Eugenics practices and forced sterilizations have long been weapons wielded against Indigenous, Black and Latinx people, as well as immigrants, low-wealth and disabled people. In 1909, California enacted a eugenics law that allowed doctors working in state-run hospitals, homes and institutions to sterilize anyone classified as mentally ill, feebleminded, epileptic or syphilitic, using what eugenicists believe to be a crude immunization against a so-called predisposition for criminality. Latinx, Black and Indigenous women were disproportionately sterilized due to what scholars have called “deep-seated preoccupations about gender norms and female sexuality.”
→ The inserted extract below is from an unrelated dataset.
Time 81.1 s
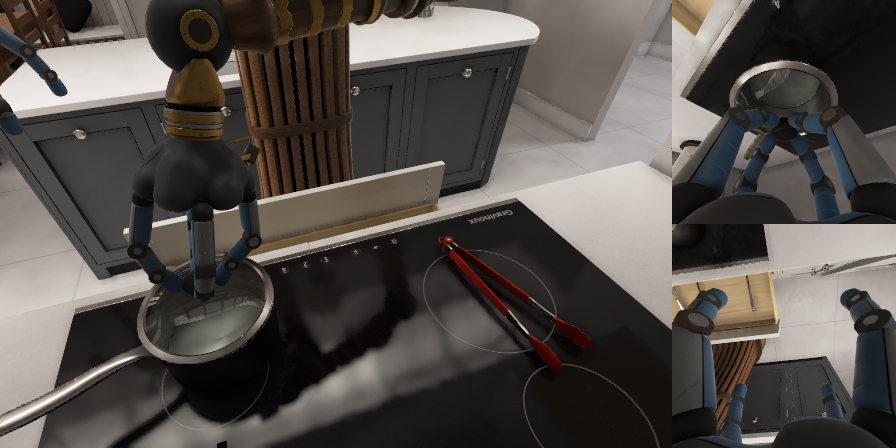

During the 20th century about 60,000 recorded sterilizations took place across the U.S., with a third of those occurring in California. Even while the majority of sterilizations in the state took place between 1920 and 1950, the pathologization of mental ability, neuro non-normativity, race and queerness lasted well until 1979, when the state finally outlawed sterilizations for eugenics purposes. After the audit in 2014, the state banned sterilizations in prisons as a means of birth control. In 2016, there were an estimated 831 survivors of eugenics sterilizations with an average age of 87.9. As of 2021, there are only 383 living survivors of eugenics sterilization who would be eligible for reparations, according to Zermeño.
The legacy of eugenics is alive in the systemic failure to uphold the reproductive freedom of incarcerated people, most notably in the belief that low-income people, people of color — specifically Latinx, Indigenous and Black people — and disabled people drain state economies. Pulido says she experienced this firsthand from the doctor who performed an illegal hysterectomy on her: “I’m so sick of you guys coming in and out of the prison,” Pulido said the doctor told her when she returned for a dressing change. “You get pregnant and you end up back in jail and I have to pay for the care of your children through government aid, because you can’t stay home and be decent.” Pulido is Native American.
California conducted more than double the number of sterilizations of states like North Carolina and Virginia, which sterilized a recorded 7,600 and 8,000 people respectively. But California lags far behind those states in reckoning with its history, and it hasn’t sought to offer reparation payments until this year. Zermeño said that when crafting the compensation legislation, California Latinas for Reproductive Justice and other organizations modeled the language and expectations after similar programs in North Carolina and Virginia, estimating that 25 percent of the eligible survivors will apply for compensation. Zermeño wants the state to remember that issues of injustice are interconnected, and hopes she can draw people’s attention to the fact that racism and prejudice are baked into all parts of the system, not just those that facilitate the sterilization of people without their consent.
For Pulido, who’s rebuilding her life and community after so many years since her medical trauma, her survival is a testament to her strength. “Even though I went through what I went through, and I was told what I was told by that doctor, I still fought for my freedom,” she said.